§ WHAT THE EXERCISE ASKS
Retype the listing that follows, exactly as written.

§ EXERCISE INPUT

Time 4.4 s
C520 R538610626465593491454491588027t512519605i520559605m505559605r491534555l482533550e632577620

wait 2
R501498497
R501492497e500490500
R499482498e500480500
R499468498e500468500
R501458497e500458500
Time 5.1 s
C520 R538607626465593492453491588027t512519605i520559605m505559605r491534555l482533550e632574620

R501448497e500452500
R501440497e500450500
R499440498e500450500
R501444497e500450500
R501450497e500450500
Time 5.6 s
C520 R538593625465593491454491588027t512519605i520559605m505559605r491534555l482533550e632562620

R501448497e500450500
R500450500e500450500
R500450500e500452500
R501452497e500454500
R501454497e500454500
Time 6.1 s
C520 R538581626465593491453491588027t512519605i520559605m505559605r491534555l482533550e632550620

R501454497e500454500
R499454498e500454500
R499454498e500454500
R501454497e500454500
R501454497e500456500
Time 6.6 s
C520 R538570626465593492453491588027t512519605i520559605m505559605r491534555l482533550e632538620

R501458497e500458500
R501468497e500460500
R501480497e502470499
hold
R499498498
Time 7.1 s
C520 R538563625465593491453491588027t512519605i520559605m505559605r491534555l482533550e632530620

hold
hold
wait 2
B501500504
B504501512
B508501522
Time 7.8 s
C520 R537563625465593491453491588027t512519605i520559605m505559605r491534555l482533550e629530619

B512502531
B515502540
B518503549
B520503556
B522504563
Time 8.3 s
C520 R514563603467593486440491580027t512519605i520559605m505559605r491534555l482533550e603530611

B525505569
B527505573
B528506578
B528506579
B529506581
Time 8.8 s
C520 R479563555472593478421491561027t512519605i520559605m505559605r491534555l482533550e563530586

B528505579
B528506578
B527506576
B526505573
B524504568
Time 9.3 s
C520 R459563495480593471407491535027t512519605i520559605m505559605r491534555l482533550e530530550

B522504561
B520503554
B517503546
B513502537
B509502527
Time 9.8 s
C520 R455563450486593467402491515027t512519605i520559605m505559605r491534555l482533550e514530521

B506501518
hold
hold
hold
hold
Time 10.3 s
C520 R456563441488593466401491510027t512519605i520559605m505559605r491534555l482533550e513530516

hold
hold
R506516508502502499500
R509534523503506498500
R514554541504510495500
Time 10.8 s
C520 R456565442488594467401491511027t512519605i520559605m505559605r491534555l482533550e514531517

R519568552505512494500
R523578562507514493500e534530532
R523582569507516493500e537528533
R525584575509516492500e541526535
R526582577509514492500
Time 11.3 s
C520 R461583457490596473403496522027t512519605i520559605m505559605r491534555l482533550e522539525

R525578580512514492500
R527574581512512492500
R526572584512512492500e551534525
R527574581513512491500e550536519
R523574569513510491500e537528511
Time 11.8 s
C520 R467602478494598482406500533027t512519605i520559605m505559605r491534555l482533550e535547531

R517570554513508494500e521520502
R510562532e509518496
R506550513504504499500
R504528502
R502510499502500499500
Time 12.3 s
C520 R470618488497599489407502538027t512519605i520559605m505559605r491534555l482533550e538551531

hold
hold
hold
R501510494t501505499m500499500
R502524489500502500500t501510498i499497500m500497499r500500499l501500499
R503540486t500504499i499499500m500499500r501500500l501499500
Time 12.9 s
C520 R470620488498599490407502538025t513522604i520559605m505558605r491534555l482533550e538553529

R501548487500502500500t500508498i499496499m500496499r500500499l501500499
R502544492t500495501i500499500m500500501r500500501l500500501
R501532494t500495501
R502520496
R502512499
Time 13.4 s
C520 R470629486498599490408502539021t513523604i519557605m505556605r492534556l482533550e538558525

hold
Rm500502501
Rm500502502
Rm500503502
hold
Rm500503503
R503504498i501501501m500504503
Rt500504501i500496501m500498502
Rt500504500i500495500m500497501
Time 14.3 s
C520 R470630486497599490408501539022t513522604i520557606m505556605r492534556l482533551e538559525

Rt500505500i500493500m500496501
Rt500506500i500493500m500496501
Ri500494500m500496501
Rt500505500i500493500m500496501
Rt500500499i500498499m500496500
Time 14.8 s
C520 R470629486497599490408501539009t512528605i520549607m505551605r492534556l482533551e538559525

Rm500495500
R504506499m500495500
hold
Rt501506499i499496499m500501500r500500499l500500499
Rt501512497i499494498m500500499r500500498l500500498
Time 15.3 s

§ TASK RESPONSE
Time 4.4 s
C520 R538610626465593491454491588027t512519605i520559605m505559605r491534555l482533550e632577620

wait 2
R501498497
R501492497e500490500
R499482498e500480500
R499468498e500468500
R501458497e500458500
Time 5.1 s
C520 R538607626465593492453491588027t512519605i520559605m505559605r491534555l482533550e632574620

R501448497e500452500
R501440497e500450500
R499440498e500450500
R501444497e500450500
R501450497e500450500
Time 5.6 s
C520 R538593625465593491454491588027t512519605i520559605m505559605r491534555l482533550e632562620

R501448497e500450500
R500450500e500450500
R500450500e500452500
R501452497e500454500
R501454497e500454500
Time 6.1 s
C520 R538581626465593491453491588027t512519605i520559605m505559605r491534555l482533550e632550620

R501454497e500454500
R499454498e500454500
R499454498e500454500
R501454497e500454500
R501454497e500456500
Time 6.6 s
C520 R538570626465593492453491588027t512519605i520559605m505559605r491534555l482533550e632538620

R501458497e500458500
R501468497e500460500
R501480497e502470499
hold
R499498498
Time 7.1 s
C520 R538563625465593491453491588027t512519605i520559605m505559605r491534555l482533550e632530620

hold
hold
wait 2
B501500504
B504501512
B508501522
Time 7.8 s
C520 R537563625465593491453491588027t512519605i520559605m505559605r491534555l482533550e629530619

B512502531
B515502540
B518503549
B520503556
B522504563
Time 8.3 s
C520 R514563603467593486440491580027t512519605i520559605m505559605r491534555l482533550e603530611

B525505569
B527505573
B528506578
B528506579
B529506581
Time 8.8 s
C520 R479563555472593478421491561027t512519605i520559605m505559605r491534555l482533550e563530586

B528505579
B528506578
B527506576
B526505573
B524504568
Time 9.3 s
C520 R459563495480593471407491535027t512519605i520559605m505559605r491534555l482533550e530530550

B522504561
B520503554
B517503546
B513502537
B509502527
Time 9.8 s
C520 R455563450486593467402491515027t512519605i520559605m505559605r491534555l482533550e514530521

B506501518
hold
hold
hold
hold
Time 10.3 s
C520 R456563441488593466401491510027t512519605i520559605m505559605r491534555l482533550e513530516

hold
hold
R506516508502502499500
R509534523503506498500
R514554541504510495500
Time 10.8 s
C520 R456565442488594467401491511027t512519605i520559605m505559605r491534555l482533550e514531517

R519568552505512494500
R523578562507514493500e534530532
R523582569507516493500e537528533
R525584575509516492500e541526535
R526582577509514492500
Time 11.3 s
C520 R461583457490596473403496522027t512519605i520559605m505559605r491534555l482533550e522539525

R525578580512514492500
R527574581512512492500
R526572584512512492500e551534525
R527574581513512491500e550536519
R523574569513510491500e537528511
Time 11.8 s
C520 R467602478494598482406500533027t512519605i520559605m505559605r491534555l482533550e535547531

R517570554513508494500e521520502
R510562532e509518496
R506550513504504499500
R504528502
R502510499502500499500
Time 12.3 s
C520 R470618488497599489407502538027t512519605i520559605m505559605r491534555l482533550e538551531

hold
hold
hold
R501510494t501505499m500499500
R502524489500502500500t501510498i499497500m500497499r500500499l501500499
R503540486t500504499i499499500m500499500r501500500l501499500
Time 12.9 s
C520 R470620488498599490407502538025t513522604i520559605m505558605r491534555l482533550e538553529

R501548487500502500500t500508498i499496499m500496499r500500499l501500499
R502544492t500495501i500499500m500500501r500500501l500500501
R501532494t500495501
R502520496
R502512499
Time 13.4 s
C520 R470629486498599490408502539021t513523604i519557605m505556605r492534556l482533550e538558525

hold
Rm500502501
Rm500502502
Rm500503502
hold
Rm500503503
R503504498i501501501m500504503
Rt500504501i500496501m500498502
Rt500504500i500495500m500497501
Time 14.3 s
C520 R470630486497599490408501539022t513522604i520557606m505556605r492534556l482533551e538559525

Rt500505500i500493500m500496501
Rt500506500i500493500m500496501
Ri500494500m500496501
Rt500505500i500493500m500496501
Rt500500499i500498499m500496500
Time 14.8 s
C520 R470629486497599490408501539009t512528605i520549607m505551605r492534556l482533551e538559525

Rm500495500
R504506499m500495500
hold
Rt501506499i499496499m500501500r500500499l500500499
Rt501512497i499494498m500500499r500500498l500500498
Time 15.3 s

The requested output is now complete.